ROASTED VEGETABLE AND BLACK BEAN TACOS



Roasted Vegetable and Black Bean Tacos image

Make and share this Roasted Vegetable and Black Bean Tacos recipe from Food.com.

Provided by Cydney

Categories     Black Beans

Time 1h25m

Yield 10-12 Tacos, 5-6 serving(s)

Number Of Ingredients 20

1 cup yellow squash, chopped into small chunks
1 cup zucchini, chopped into small chunks
1 cup small onion, chopped
1 1/2 cups red bell peppers, de-seeded, ribs removed & chopped
1 1/2 cups sweet potatoes, peeled and chopped
1 tablespoon olive oil
1 kosher salt & freshly ground black pepper
1 (15 ounce) can black beans, drained and rinsed
1 (10 ounce) can original rotel
1 teaspoon ground cumin
1/2 teaspoon smoked paprika
1/2 teaspoon garlic powder
1/2 teaspoon dried oregano
1/2 teaspoon sea salt
1/4 teaspoon fresh ground black pepper
10 -12 taco-sized corn tortillas
1 canola oil (or vegetable oil)
1 avocado
1/4 cup Cotija cheese (or feta)
1 lettuce

Steps:

  • Preheat the oven to 425 degrees F. Spray a large, rimmed baking sheet with nonstick spray.
  • Add all of your vegetables to a large bowl and toss with the olive oil.
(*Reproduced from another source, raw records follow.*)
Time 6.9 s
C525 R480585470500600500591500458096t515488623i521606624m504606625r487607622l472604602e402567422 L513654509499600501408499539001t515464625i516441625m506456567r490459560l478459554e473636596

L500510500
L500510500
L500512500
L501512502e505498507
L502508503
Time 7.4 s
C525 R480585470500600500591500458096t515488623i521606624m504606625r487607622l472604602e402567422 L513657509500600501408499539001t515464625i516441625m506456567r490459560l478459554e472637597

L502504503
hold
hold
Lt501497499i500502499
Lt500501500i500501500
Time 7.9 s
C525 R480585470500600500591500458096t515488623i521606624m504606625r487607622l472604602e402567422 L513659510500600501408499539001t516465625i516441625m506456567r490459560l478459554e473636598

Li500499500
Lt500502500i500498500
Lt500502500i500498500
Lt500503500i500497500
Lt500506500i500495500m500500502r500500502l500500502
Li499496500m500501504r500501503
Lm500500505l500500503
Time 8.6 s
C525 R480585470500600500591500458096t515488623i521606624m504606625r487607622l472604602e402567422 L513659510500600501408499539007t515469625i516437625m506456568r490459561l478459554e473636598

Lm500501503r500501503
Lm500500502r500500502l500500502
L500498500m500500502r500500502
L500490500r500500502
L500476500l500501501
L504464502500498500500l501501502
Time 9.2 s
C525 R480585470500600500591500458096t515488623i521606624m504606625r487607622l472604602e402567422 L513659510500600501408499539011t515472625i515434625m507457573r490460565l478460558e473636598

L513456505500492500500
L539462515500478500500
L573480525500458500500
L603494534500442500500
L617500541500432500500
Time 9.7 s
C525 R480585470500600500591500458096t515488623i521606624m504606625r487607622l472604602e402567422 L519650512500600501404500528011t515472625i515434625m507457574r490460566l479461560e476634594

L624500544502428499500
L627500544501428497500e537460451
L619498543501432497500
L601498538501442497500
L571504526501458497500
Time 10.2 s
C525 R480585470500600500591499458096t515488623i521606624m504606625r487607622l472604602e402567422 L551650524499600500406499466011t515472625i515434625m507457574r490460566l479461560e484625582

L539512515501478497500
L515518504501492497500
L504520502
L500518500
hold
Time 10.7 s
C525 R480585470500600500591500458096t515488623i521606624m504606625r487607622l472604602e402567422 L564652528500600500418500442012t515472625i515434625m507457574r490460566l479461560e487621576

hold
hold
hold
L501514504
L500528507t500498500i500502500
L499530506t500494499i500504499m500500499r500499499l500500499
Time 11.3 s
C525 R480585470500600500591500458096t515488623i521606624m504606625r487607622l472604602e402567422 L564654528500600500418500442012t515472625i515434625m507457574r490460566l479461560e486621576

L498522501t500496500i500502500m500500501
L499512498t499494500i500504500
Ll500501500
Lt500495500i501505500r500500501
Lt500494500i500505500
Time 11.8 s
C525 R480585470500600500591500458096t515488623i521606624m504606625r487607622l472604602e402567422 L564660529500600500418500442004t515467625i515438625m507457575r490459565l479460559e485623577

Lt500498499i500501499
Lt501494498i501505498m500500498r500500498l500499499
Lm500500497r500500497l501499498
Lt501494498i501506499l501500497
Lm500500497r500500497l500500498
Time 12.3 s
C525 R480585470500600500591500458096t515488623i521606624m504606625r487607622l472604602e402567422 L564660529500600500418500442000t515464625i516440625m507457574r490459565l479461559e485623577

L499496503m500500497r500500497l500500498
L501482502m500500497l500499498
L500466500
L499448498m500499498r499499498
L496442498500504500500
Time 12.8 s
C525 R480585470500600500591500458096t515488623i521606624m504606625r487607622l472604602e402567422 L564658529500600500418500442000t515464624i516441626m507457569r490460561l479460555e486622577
Spread the veggies on the prepared baking sheet and sprinkle with salt and pepper. Roast 15 minutes, stir to re-distribute, roast another 15 minutes, stir again, and roast one more time for 15 minutes (45 minutes total). This step may be prepared ahead of schedule- just refrigerate your veggies until ready to make your tacos.
  • In a medium skillet, heat the black beans and RoTel tomatoes over low heat. In a small bowl, combine the spices (cumin through pepper). Sprinkle the spices over the beans/Ro-Tel and stir to combine. Add the roasted veggies, stir to combine and continue to heat until the mixture is completely warm.
  • In a small skillet, heat 1/2 inch or less of oil over medium-high. When you can flick a drop of water in the oil and get a sizzle, you're ready to fry your tortillas. Place one tortilla in the hot oil and use tongs to press it down so it cooks on both sides- you only need to cook it for about 20 to 30 seconds to soften it up. Remove the tortilla to a paper-towel-lined plate. Repeat with remaining tortillas, placing paper towels in between each cooked tortilla to absorb the oil.
  • Assemble tacos: Place a scoop of the roasted veggie/black bean mixture into a tortilla and add desired fixings. Repeat with remaining ingredients. Leftovers are good for a couple of days!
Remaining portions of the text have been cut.